The reason they spend a lot of time outside the nucleus is essentially quantum mechanical. To use too simple an explanation their momentum is restricted to a range consistent with begin captured (not free to fly away), and as such there is a necessary uncertainty in their position.

An example of physics arising because they spend some time in the nucleus is so called "beta capture" radioactive decay in which $$ e + p \to n + \nu $$ occurs within the nucleus. The reason this does not happen in most nuclei is also quantum mechanical and is related to energy levels and Fermi-exclusion.
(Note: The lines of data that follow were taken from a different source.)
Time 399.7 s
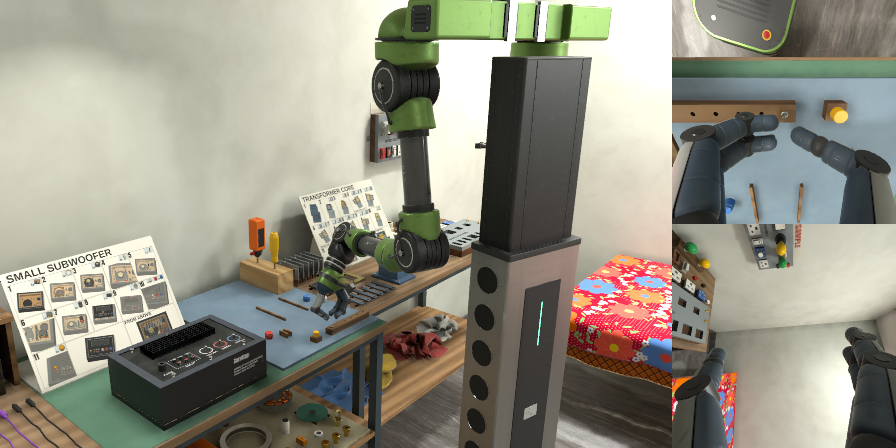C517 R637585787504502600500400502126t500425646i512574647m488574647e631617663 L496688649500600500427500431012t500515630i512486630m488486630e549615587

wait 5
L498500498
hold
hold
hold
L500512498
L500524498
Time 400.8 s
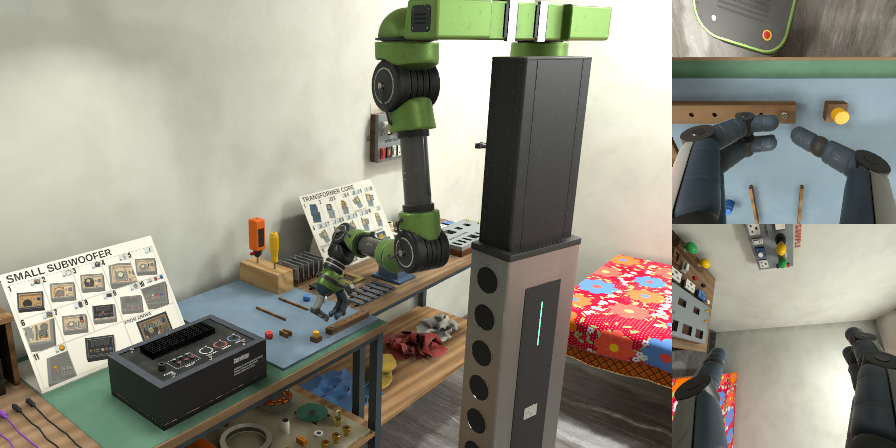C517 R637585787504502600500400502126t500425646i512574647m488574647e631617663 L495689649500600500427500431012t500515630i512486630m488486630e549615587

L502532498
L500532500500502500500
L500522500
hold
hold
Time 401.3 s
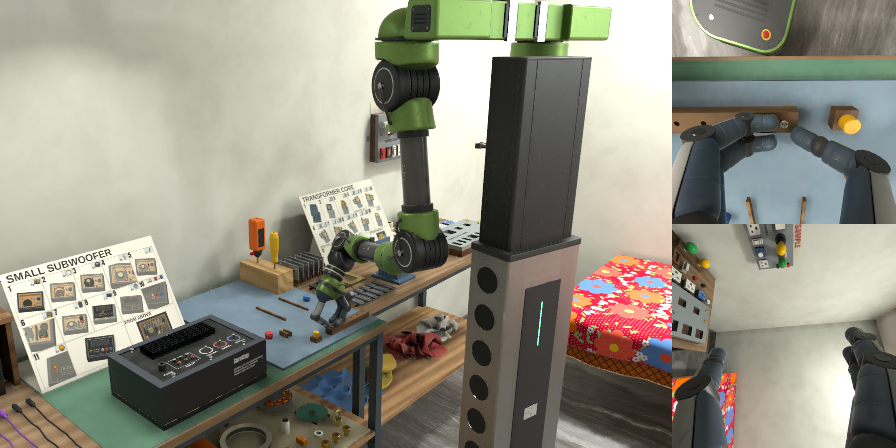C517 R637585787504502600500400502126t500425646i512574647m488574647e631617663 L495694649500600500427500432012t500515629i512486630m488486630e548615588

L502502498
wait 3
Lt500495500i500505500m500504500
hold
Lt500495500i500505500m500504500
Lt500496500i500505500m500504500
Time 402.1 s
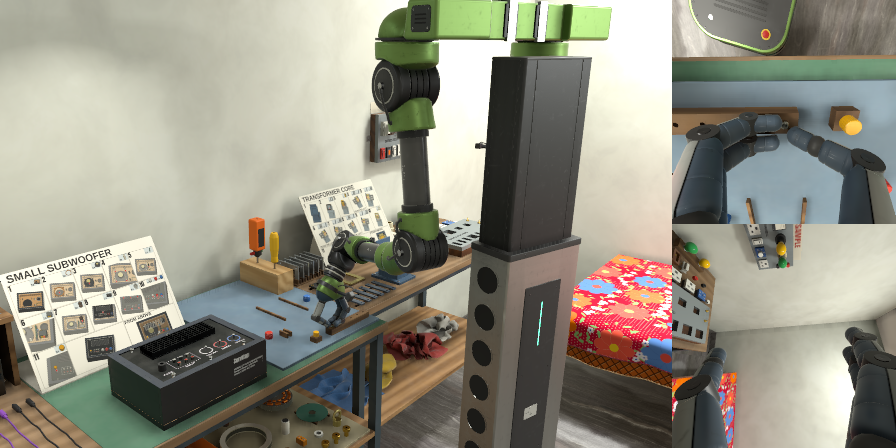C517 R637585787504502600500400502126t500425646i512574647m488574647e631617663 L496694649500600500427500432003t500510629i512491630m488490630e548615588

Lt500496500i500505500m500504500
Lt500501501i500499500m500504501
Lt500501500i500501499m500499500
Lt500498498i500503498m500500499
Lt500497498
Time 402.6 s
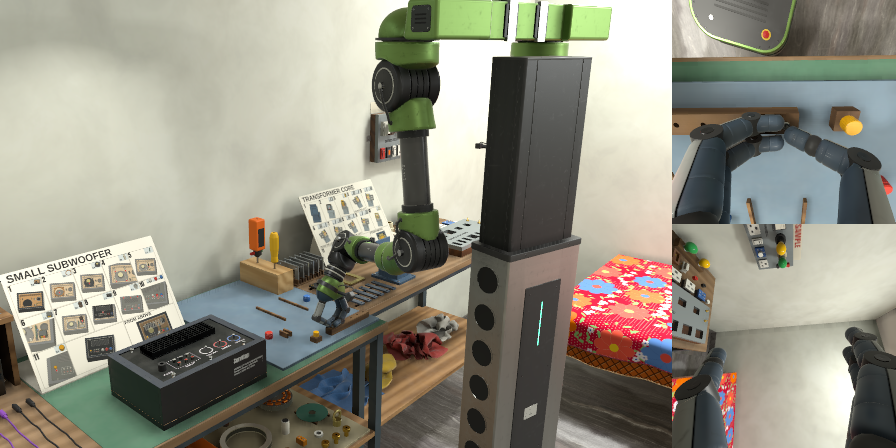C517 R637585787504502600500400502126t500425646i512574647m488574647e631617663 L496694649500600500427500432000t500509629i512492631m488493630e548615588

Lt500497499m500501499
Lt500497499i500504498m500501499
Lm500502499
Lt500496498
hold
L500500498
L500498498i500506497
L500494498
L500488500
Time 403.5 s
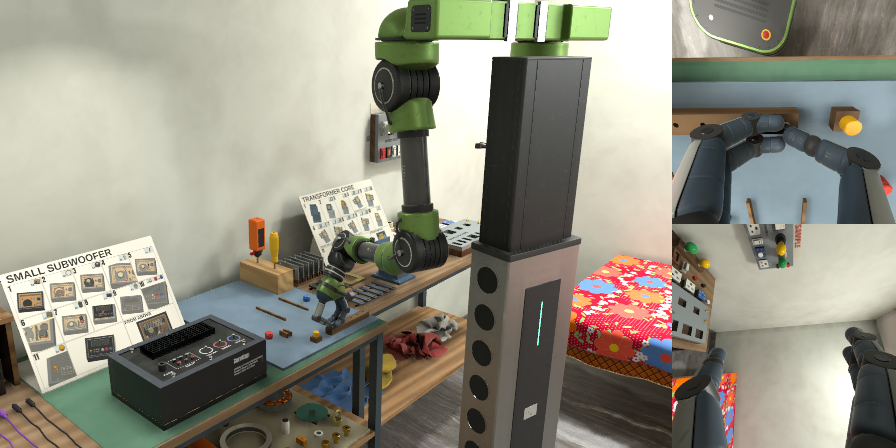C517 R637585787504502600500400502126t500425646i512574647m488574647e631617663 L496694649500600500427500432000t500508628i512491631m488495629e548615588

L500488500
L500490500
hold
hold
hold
To expand on this picture a little bit, let's appeal to de Broglie and Bohr. Bohr's picture of the electron orbits being restricted to a set of finite energies $E_n \propto 1/n^2$ and frequencies can be given a reasonably natural explanation in terms of de Broglie's picture of all matter as being composed of waves of frequency $f = E/h$ by requiring that a integer number of waves fit into the circular orbit.

This leads to a picture of the atom in which all the electrons occupy neat circular orbits far away from the nucleus, and provides one explanation of why the electrons don't just fall into the nucleus under the electrostatic attraction.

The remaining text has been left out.